Unpolitically Correct.
Un piano per l' evacuazione delle ambasciate olandesi nei Paesi musulmani, istruzioni d' emergenza ai diplomatici, misure per controlli straordinari antiterrorismo ad Amsterdam, L' Aja e in altre città: così il governo olandese, con un dossier di 20 pagine classificato come «segreto di Stato» ed esaminato durante una riunione ministeriale «di crisi», si prepara a quanto potrebbe succedere subito dopo la diffusione su canali televisivi e su YouTube del film contro il Corano «libro terribile e fascista», un documentario girato dal deputato ultranazionalista Geert Wilders, leader del «Partito della Libertà». Si teme, e i giornali lo scrivono apertamente, una ripetizione di quanto accaduto nel 2005 dopo la pubblicazione in Danimarca di alcune vignette offensive sulla persona di Maometto: ambasciate danesi in fiamme, morti, feriti e distruzioni in tutto il mondo musulmano. Secondo quanto proclamato da Wilders, che tempo fa ha chiesto la messa al bando del Corano, il film andrà in onda - se non sulla tv pubblica, certo sullo spazio televisivo concesso al suo partito - entro la fine del mese: «Chi lo vedrà, vedrà anche che il Corano è molto vivo oggi, che porta alla distruzione di tutto ciò in cui il mondo occidentale crede, del rispetto e della tolleranza: sarà un appello a scrollarci di dosso la strisciante tirannia dell' islamizzazione. Uno tsunami islamico sta per abbattersi su di noi». Il governo olandese, pur avendo ammesso da settimane la sua preoccupazione, ha ieri smentito le indiscrezioni sui piani di evacuazione delle ambasciate, indiscrezioni riportate dal quotidiano de Volkskrant e da una rete televisiva. Ma le moschee olandesi sono in fermento, giorni fa ci sono già state manifestazioni di piazza («Wilders è un pericolo per la salute pubblica», dicevano i cartelli portati da giovani olandesi, in alcuni casi fermati dalla polizia). E si è levato il monito severo del gran muftì di Siria, Ahmad Badr al-Din al-Hassoun, che ha dichiarato a un' agenzia di stampa olandese: «Se Wilders profanerà il Corano, questo significherà semplicemente che vuole la guerra, che vuole che il sangue scorra. Ne sarà lui il responsabile, ed è responsabilità del popolo olandese impedire che ciò accada».

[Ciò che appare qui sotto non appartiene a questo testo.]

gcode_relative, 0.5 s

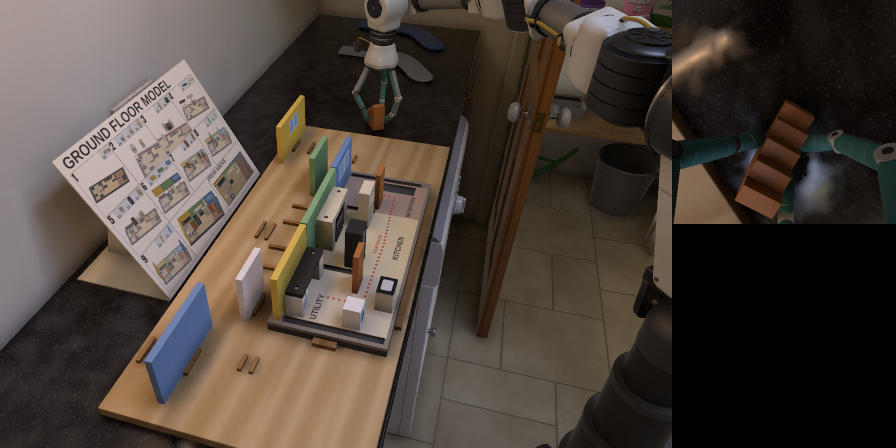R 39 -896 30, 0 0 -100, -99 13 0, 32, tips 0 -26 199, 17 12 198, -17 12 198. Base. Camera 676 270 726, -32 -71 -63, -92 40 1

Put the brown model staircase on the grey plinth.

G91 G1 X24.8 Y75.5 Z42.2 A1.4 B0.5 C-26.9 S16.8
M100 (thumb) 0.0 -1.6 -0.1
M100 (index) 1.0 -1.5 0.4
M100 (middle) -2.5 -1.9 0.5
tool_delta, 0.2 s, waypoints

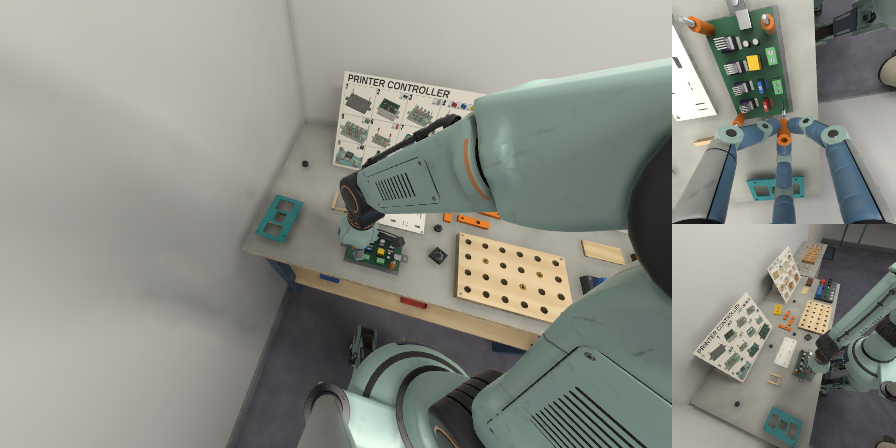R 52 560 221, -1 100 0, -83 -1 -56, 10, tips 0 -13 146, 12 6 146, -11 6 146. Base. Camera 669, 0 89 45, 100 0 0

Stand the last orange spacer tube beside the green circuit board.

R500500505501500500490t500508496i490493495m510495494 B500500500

Secondo fonti diplomatiche olandesi, sono stati avviati intensi contatti con la comunità musulmana, «e stiamo spiegando che in Olanda vige la libertà di espressione e che allo stesso tempo il nostro governo è molto preoccupato per il messaggio che presumibilmente il signor Wilders vuole diffondere». Wilders, lui, sembra al contrario il meno preoccupato di tutti: 44 anni, di famiglia cattolica ma ateo dichiarato, da mesi protetto da una scorta, gonfia i suoi guancioni da criceto e rotea gli occhi davanti alle telecamere, non nascondendo la soddisfazione per la pubblicità ottenuta finora. Il suo «Partito della Libertà», che i media locali descrivono genericamente «di estrema destra» ma che raccoglie pulsioni populiste di ogni genere, ha conquistato 9 seggi su 150 alla Camera dopo le elezioni di novembre; ma se si votasse oggi quei seggi salirebbero già a 26, dice qualche sondaggio, proprio sull' onda del clamore suscitato dal film.